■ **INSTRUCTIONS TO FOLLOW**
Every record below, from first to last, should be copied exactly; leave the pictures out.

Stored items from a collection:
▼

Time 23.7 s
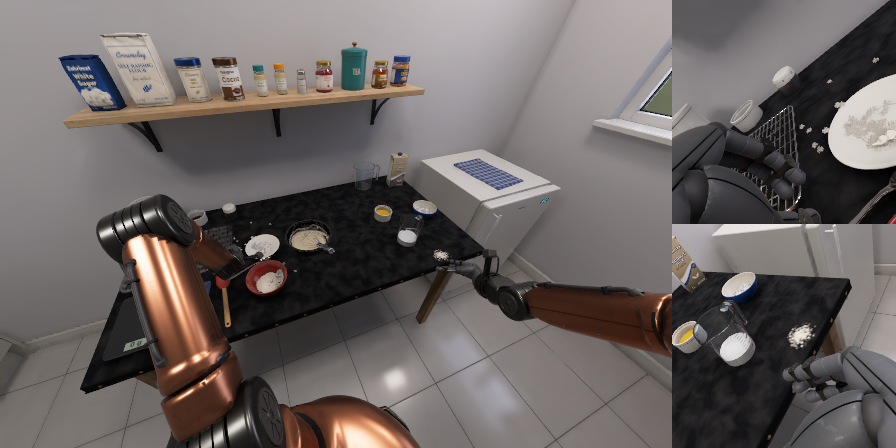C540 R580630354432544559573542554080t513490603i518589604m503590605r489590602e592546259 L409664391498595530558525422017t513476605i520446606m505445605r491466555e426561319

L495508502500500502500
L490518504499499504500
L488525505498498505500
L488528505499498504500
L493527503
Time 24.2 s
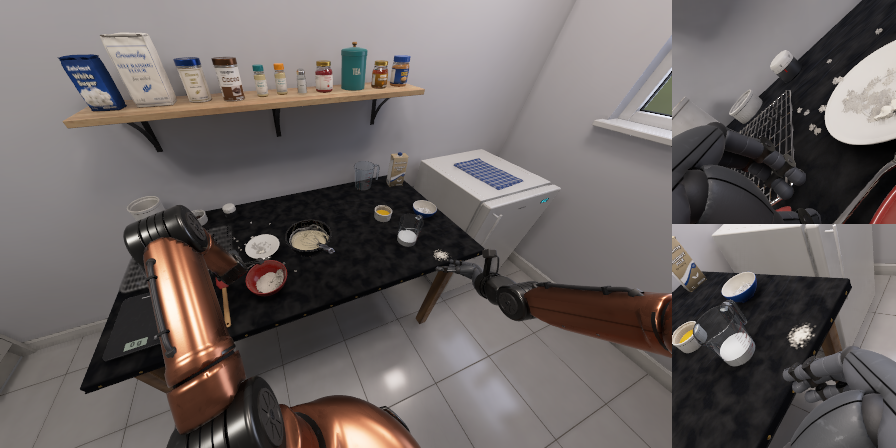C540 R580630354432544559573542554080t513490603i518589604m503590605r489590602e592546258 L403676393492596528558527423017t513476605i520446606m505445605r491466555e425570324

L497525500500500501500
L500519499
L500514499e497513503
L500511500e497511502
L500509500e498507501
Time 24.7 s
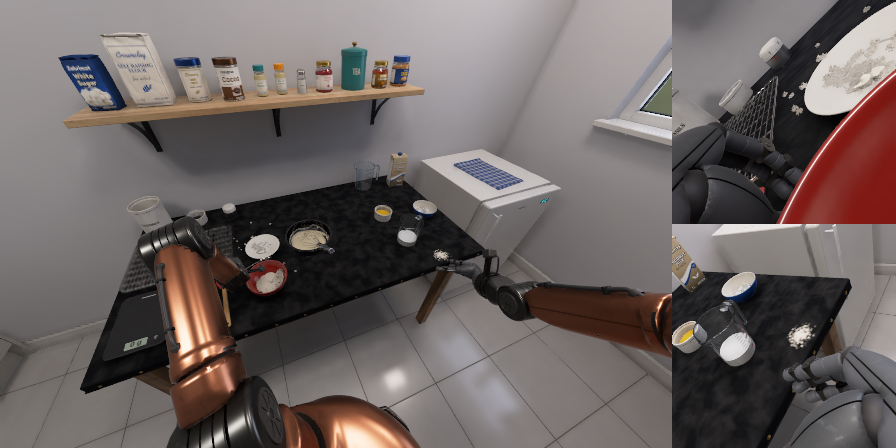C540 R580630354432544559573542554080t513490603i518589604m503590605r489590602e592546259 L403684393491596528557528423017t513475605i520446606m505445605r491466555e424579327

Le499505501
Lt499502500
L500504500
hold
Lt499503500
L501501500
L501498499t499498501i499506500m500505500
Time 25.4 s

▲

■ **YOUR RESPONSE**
Time 23.7 s
C540 R580630354432544559573542554080t513490603i518589604m503590605r489590602e592546259 L409664391498595530558525422017t513476605i520446606m505445605r491466555e426561319

L495508502500500502500
L490518504499499504500
L488525505498498505500
L488528505499498504500
L493527503
Time 24.2 s
C540 R580630354432544559573542554080t513490603i518589604m503590605r489590602e592546258 L403676393492596528558527423017t513476605i520446606m505445605r491466555e425570324

L497525500500500501500
L500519499
L500514499e497513503
L500511500e497511502
L500509500e498507501
Time 24.7 s
C540 R580630354432544559573542554080t513490603i518589604m503590605r489590602e592546259 L403684393491596528557528423017t513475605i520446606m505445605r491466555e424579327

Le499505501
Lt499502500
L500504500
hold
Lt499503500
L501501500
L501498499t499498501i499506500m500505500
Time 25.4 s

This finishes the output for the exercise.